I have a folder on my desktop called "BOG WEIRD" and it is getting out of hand.
It started innocent. Aoife would send me the odd link, I'd save it, grand. But word got round that I collect these things and now I get emails from strangers in Finland going "Seamus, you HAVE to see this one." And I do have to. That's the trouble. I have to see all of them. So I've spent the last while sat at the kitchen table with a cup of tea going cold beside me, working through the strangest covers of our song that the internet has coughed up, and I'm reporting back. For science. For the craic. Because somebody has to.
Let me start with the death metal one, because it's the one people send me most.
There's a band — I won't name them because I genuinely can't pronounce it, it's all umlauts and a logo you can't read — who do a four-minute version of The Rattlin' Bog that is, and I want to be fair here, COMPLETELY terrifying.
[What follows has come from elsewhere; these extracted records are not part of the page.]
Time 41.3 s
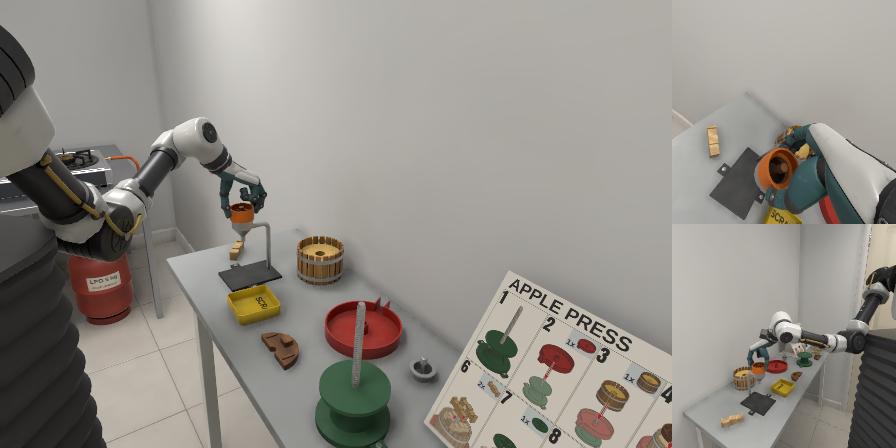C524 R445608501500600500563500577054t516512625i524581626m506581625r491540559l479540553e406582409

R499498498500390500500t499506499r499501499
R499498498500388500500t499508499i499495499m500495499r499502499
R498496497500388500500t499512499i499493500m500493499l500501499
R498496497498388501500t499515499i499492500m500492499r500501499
The chorus is screamed. Not sung. SCREAMED. "And the green grass grew all around, all around" delivered like a man being dragged into a peat bog against his will, which, when you think about it, is maybe not the worst reading of the lyrics? The flea verse hits at about the three-minute mark and the drummer does this thing where every "the flea on the feather" gets a double-kick blast and honestly? Honestly. It works. I didn't want it to work. It works. I've listened to it more times than I'll admit to my wife.
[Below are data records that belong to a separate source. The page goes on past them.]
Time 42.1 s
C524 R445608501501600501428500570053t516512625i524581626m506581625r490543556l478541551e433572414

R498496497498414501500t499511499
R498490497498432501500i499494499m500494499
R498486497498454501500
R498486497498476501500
Then there's the jazz trio.
Some fellas in a basement club in Chicago, by the look of the bricks behind them, doing a smoky late-night lounge arrangement. Upright bass, brushes on the snare, a piano that wanders all over the place. The singer does the verses in this low velvet croon, like he's seducing the bog rather than describing it. He clicks his fingers between verses. There's a saxophone solo over the egg verse that lasts longer than the actual egg verse. It's pretentious as anything and I love it dearly. Somebody in the comments wrote "this is what plays in the elevator in heaven" and I think about that a lot.
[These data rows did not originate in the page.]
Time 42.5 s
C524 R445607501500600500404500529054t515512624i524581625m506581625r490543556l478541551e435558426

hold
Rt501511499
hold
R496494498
The man on the theremin I'm not sure I can fully describe.
A theremin, for them that don't know, is the instrument you wave your hands near and it goes WOOoooOOOoo like a ghost in an old film. Yer man — middle-aged, cardigan, very serious face — plays the entire melody of The Rattlin' Bog on one, no singing, just the wavering ghost-noise, in a room that looks like a converted garage. There's a cat asleep on the amp the whole time, completely unbothered. It is six minutes long. It is hypnotic. By the end I felt like I'd had a religious experience or possibly a small stroke. (My own cat, Rattlin, watched it with me and left the room halfway through, which I think is a review in itself.)
A few more from the folder, quick-fire, because I could go on all day and my tea is properly cold now.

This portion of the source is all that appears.